I need to make a commitment to myself that i Shall Stay focused only on my work, and not let others distract me. Put my heart into it, and fly.

Today its the 2nd day. Its a Friday, Half day. Going great so far. Got a good research idea. lets see which topic i end up doing my research on.


Tuesday, August 9, 2011

30 Day Challenge

I am thinking about giving myself a 30 day Photography Challenge. I think i should start with a Still Life Object Challenge first. Let's See how it goes. I will Post all the pics on my FB.

Humara Bajaj

So Finally i am Done with the Bajaj Auto Limited Case Study, It wasn't that long, i guess i was procrastinating. I'm quiet impressed i was actually able to pull through a quiet decent analysis. I ripped it off right. I was able to do that, because i read the case about 5 times. Improving every time. The first time was just to get an idea of what was going on, and highlighted the apparent Facts and the Issues in the Case. Second time was to Understand the Figures, and improve further on the facts.
Third time was to figure out, which Strategic Models i could use to Solve the case, and also to Calculate the Ratio's, from the available data.
Fourth was to track the Core Problem, and Fifth was to find a Solution.

Searched from a couple of website for Indian Economy in 1999, as i used the economic review to support my recommendations. So all in all it was good and i am happy :)

Now i Have to prepare for the Research Methodology Mid Term Exam, That i have on Saturday. So i have 4 Chapters to Go though and Have to Search and read 5 Research Papers to find my own research.

I have been wanting to research on the philosophical Subject, but that i guess won't do. So i Need to find myself a pretty lighter subject to work with. My Area of interest is Organization Development and Human Resource Development.

the Topic Which i Presented initially was, the Return On Investment on Organizational Development Practices in the Telecom Sector of Pakistan. I have to do a little bit more research on the Organization Development Functions -HUNH?

GOD knows what am i going to do with my project. I have no clue of how to go about it. I need to think more.


Monday, August 8, 2011

Mother

I miss her more than anything else in the world, i feel like crying.. and i am doing what i feel like..
Watching Grey's Anatomy along with. As Eid is coming up, i was thinking what gifts should i give to the family?
There is a long list of the family members, my family, extended family, my sister, her adorable kids.
Besides everything i need to get a compact face powder for myself. And i need to give my clothes to my tailor for stitching before its eid, or i will have to buy a ready made dress.

Saturday, August 6, 2011

Haan !

Today it was a celebration going on in their house, the ceremony is called "Haan" - means accepting .. and it was accepted, she is very happy, she will soon be getting married to a very nice guy, well educated, whom she has met once... criteria of Haan was to see his family, that he is well settled in London, holds a degree from London in computer sciences, he is her brother in law's friend.. small family, only son with 2 sisters, one is already married and settled in Amreca land.
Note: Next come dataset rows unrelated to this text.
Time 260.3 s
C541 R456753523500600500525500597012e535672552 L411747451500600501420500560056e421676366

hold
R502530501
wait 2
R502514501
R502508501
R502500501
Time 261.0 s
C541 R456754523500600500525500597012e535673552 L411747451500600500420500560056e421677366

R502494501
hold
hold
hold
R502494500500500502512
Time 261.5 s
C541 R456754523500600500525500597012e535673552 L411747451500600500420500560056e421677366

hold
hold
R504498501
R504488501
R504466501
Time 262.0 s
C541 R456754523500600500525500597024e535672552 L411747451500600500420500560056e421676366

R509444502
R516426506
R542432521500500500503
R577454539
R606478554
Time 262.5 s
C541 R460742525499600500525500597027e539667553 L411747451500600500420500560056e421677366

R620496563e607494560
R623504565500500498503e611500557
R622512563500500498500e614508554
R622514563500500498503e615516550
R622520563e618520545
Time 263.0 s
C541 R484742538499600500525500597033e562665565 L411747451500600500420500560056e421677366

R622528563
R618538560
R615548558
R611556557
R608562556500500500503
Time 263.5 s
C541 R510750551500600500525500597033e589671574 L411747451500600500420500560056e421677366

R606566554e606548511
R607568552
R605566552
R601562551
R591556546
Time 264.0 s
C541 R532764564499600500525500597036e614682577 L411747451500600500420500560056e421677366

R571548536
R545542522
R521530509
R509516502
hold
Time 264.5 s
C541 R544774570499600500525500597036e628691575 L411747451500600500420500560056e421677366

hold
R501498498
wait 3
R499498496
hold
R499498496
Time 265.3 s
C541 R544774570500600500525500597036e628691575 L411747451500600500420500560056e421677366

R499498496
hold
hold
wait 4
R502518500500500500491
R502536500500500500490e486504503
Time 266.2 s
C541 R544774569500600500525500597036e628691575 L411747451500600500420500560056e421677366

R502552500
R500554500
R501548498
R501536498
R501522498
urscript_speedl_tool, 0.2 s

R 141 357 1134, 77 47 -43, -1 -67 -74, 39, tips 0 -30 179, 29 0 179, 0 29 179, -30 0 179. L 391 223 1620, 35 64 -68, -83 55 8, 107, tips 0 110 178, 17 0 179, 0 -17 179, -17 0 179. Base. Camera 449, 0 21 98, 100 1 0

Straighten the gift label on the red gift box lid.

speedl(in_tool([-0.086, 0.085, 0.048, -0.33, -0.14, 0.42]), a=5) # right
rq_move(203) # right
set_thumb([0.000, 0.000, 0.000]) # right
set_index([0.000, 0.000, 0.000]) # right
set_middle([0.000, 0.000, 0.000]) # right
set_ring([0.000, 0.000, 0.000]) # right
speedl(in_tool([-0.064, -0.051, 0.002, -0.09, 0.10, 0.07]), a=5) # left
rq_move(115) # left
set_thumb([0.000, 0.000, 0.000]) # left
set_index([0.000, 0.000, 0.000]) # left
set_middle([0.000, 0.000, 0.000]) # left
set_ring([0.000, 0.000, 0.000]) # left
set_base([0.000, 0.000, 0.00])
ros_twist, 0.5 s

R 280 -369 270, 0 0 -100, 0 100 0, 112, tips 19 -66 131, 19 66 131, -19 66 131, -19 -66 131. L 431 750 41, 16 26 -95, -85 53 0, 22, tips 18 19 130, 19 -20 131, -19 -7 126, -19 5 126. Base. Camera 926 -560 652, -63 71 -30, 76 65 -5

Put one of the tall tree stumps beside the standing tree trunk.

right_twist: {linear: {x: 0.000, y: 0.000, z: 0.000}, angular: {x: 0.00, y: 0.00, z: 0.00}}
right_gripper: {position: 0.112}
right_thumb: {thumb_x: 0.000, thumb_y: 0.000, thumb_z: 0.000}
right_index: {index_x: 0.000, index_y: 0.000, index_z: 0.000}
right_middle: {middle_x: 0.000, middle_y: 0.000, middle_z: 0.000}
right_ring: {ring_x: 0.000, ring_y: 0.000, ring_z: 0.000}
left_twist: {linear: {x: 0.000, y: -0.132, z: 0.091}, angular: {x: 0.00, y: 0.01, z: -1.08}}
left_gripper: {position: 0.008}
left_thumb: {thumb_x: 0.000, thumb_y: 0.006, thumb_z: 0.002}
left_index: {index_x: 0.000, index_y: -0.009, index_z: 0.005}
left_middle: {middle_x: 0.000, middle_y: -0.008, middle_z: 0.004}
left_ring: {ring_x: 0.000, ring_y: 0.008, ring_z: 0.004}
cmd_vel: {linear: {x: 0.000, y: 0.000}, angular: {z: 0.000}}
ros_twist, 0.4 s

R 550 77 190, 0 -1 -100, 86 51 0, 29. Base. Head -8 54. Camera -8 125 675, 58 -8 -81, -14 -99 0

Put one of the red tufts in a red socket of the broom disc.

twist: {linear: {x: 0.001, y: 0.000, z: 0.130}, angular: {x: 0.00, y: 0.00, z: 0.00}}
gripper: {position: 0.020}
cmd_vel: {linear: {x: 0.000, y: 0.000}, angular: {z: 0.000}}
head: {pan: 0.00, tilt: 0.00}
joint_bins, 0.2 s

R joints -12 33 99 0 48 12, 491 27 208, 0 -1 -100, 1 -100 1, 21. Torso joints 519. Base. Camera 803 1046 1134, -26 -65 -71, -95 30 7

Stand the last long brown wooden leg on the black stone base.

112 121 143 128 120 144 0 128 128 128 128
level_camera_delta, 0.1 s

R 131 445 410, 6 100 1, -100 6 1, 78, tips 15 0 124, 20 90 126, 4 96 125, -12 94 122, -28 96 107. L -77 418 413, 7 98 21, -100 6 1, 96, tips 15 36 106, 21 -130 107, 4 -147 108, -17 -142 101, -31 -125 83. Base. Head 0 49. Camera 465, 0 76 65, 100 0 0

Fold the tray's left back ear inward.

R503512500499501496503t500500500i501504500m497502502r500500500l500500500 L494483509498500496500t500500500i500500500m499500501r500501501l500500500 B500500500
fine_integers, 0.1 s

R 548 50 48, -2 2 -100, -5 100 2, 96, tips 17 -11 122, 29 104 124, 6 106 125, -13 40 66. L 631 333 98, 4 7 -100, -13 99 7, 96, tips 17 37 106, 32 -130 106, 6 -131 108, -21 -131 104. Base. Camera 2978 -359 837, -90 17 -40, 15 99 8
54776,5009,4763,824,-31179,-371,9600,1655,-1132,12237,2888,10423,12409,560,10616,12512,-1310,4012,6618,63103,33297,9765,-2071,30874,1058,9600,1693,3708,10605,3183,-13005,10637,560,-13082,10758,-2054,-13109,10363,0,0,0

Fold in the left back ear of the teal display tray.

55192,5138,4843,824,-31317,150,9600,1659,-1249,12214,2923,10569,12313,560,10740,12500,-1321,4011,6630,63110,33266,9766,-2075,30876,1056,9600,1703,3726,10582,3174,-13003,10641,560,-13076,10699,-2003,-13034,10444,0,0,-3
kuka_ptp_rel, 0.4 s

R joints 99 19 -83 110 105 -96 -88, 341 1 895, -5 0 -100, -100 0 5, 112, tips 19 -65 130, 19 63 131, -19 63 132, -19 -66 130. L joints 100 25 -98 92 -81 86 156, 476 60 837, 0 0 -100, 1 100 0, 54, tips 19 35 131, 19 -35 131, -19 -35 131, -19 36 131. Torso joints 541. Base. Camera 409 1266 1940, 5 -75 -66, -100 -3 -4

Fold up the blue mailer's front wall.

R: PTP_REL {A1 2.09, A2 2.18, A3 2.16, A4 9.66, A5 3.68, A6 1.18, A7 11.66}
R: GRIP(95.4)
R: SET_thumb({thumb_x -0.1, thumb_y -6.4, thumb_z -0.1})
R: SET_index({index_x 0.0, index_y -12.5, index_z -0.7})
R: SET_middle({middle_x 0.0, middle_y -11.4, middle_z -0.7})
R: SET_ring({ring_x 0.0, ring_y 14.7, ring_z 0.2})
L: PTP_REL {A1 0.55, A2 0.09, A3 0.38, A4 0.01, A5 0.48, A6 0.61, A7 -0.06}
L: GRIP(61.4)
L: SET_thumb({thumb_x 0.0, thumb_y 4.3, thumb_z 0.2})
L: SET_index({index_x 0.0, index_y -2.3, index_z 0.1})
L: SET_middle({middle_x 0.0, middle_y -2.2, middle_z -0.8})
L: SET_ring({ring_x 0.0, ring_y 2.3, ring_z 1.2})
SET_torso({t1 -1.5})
I have not really met, but he seems like a nice guy from what i have heard about him. He will be coming to pak in a few weeks, and then there will be celebrations.

So this is about Family Traditions and the culture, how two people meet for once and then they decide that they are ready to take a chance. Inside their hearts they know, its a gamble, you never know, what you may encounter. But they are willing to give it a shot. It was very quick today, how things fell into place, and everyone was happy. Like they had it all figured out, but at the same moment, they didn't know what is going to happen, all they seek is future happiness which the families are going to get when the two people unite.

The rational decision process, is actually so irrational. Indicators to predict the future behavior are so miscalculated. In fact there are no indicators which are considered which can indicate how the individual is going to be in future, but then what is rationality here? It is after all a gamble.. 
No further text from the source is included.